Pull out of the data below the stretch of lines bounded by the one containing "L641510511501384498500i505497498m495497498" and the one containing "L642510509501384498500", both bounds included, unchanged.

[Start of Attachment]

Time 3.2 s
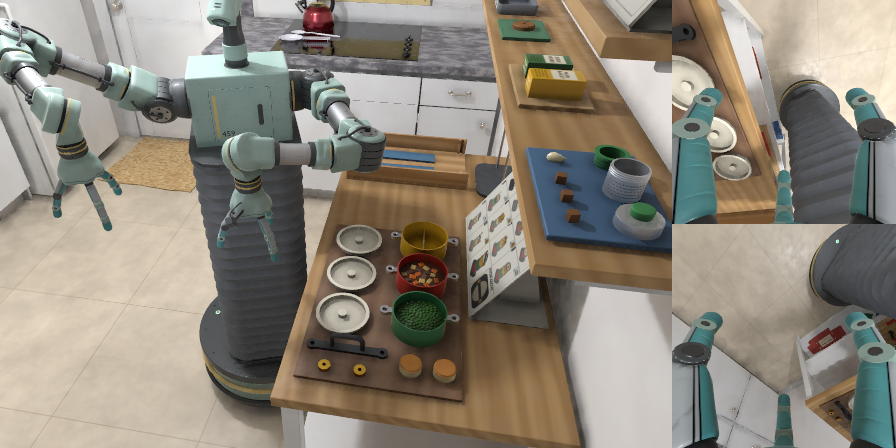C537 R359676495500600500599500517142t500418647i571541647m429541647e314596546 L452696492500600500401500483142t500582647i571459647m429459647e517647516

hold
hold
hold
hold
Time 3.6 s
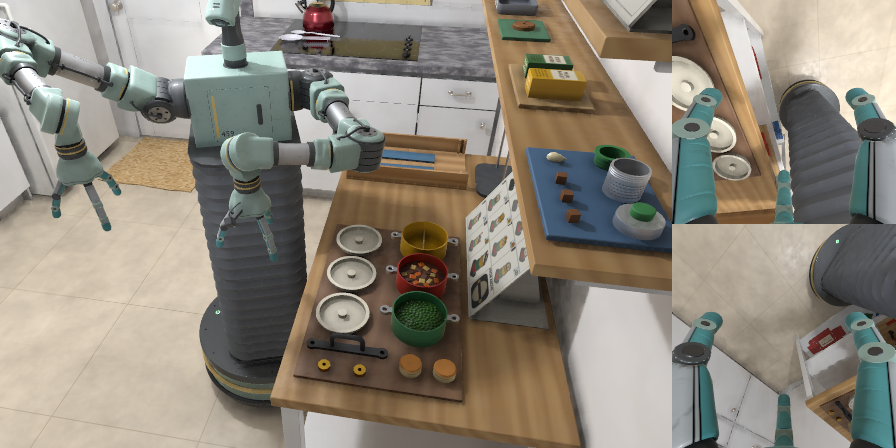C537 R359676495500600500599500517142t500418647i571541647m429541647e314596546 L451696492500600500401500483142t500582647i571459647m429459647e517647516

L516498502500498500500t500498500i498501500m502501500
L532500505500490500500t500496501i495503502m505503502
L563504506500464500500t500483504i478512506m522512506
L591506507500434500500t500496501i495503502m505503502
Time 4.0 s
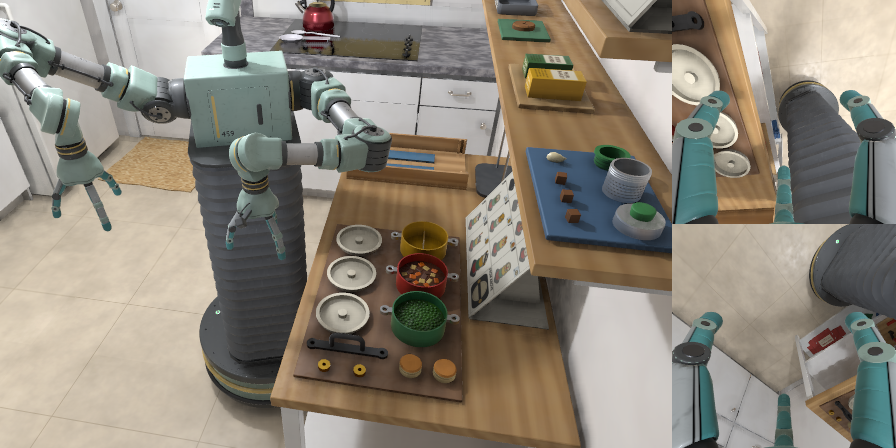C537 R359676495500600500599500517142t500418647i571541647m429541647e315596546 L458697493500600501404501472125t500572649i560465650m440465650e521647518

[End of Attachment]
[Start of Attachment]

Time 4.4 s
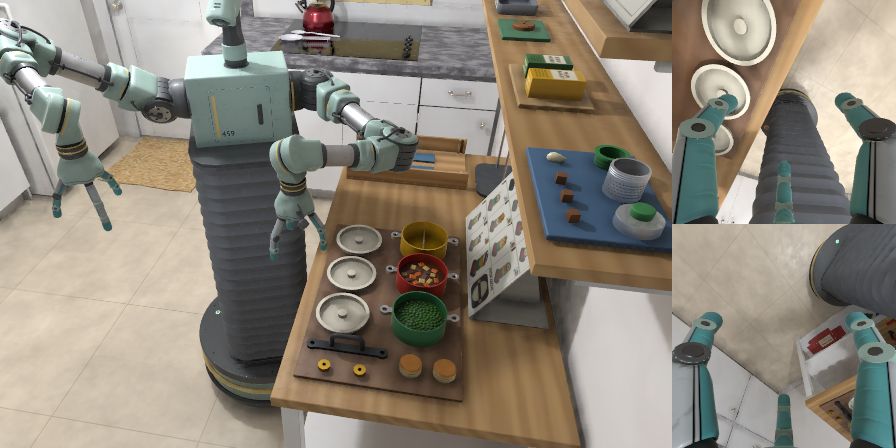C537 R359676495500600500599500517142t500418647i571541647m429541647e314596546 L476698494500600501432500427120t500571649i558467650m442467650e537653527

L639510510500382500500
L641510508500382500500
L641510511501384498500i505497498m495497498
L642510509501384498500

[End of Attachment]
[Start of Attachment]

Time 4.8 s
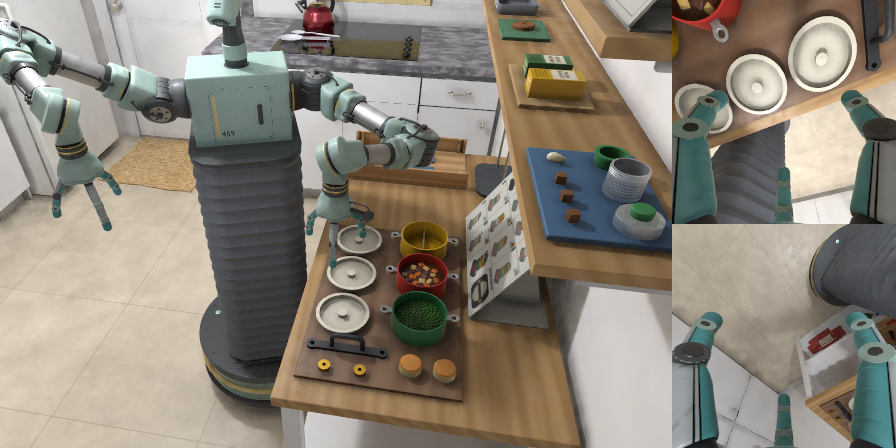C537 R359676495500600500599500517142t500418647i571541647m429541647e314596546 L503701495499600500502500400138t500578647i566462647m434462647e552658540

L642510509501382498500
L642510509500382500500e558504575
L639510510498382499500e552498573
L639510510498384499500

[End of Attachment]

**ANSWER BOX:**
L641510511501384498500i505497498m495497498
L642510509501384498500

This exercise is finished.